Эмоции в розницу - Юлия Волшебная
Грег молчал, прищурившись и покачивая головой в такт каким-то своим мыслям.
– Мира, – наконец, заговорил он, – а ты не задумывалась, что такие наказания впоследствии и послужили причиной того, что твой мозг перестал правильно реагировать на сигналы организма?
– В каком смысле? – я с непониманием уставилась на него.
– Ты, как и все алекситимики, забываешь вовремя поесть или лечь спать без электронного напоминания. А если не будешь тщательно отслеживать количество съеденной пищи, то можешь за один присест набить желудок дневной нормой взрослого мужчины, разве нет?
– Ну, да… Ты верно подметил: как и все алекситимики, – я нахмурилась. – К чему ты ведёшь?
– К тому, Мира, что вас намеренно учили игнорировать потребности собственного организма. Не слышать и не чувствовать его.
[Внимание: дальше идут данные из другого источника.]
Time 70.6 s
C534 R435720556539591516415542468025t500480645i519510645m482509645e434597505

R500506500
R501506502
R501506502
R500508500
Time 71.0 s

Равно как и свои эмоции.
– Ага, ну да…, – меня уже начал утомлять этот разговор, и я предпочла резко сменить тему: – Так что мы будем делать сегодня?
Грег хитро прищурился:
– Заниматься праздной деятельностью, – он провёл рукой вдоль одной из книжных полок и добавил: – Читать сказки. И не волнуйся, еды или сна тебя на этот раз никто лишать не станет.
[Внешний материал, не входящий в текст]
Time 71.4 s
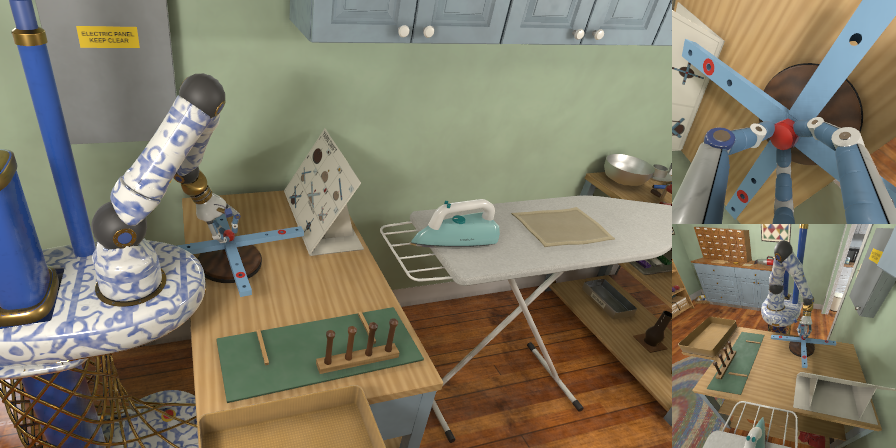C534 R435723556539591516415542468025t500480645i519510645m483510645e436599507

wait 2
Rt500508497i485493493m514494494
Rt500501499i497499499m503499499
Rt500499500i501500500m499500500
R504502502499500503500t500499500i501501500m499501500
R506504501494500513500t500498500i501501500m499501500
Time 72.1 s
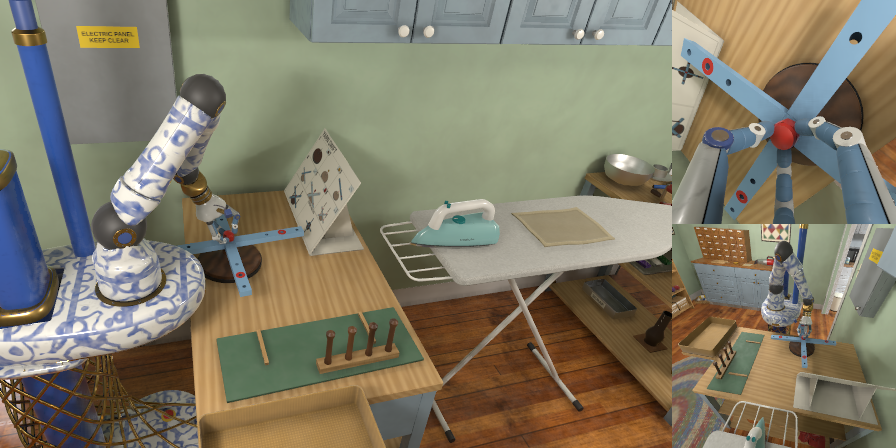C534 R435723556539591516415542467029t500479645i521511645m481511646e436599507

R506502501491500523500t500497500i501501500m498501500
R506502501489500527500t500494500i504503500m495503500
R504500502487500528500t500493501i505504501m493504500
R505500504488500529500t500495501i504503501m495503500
А после этого он предложил мне самостоятельно выбрать любую книгу с полки со сказками. Я пожала плечами и, делая вид, что мне, в общем-то, всё равно, стала лениво прохаживаться вдоль полки, по очереди вытаскивая то одну, то другую книгу и разглядывая обложки. На самом же деле после слов Грега, что на этом сеансе мы будем читать, я ощутила неясный внутренний трепет. Одновременно два чувства овладели мной. Я опасалась, что снова ничего не пойму, и всё прочитанное покажется бредовым набором слов. Но в то же время надеялась, что волшебное устройство, оснащённое загадочной программой, поможет мне расшифровать скрытые смыслы этих текстов.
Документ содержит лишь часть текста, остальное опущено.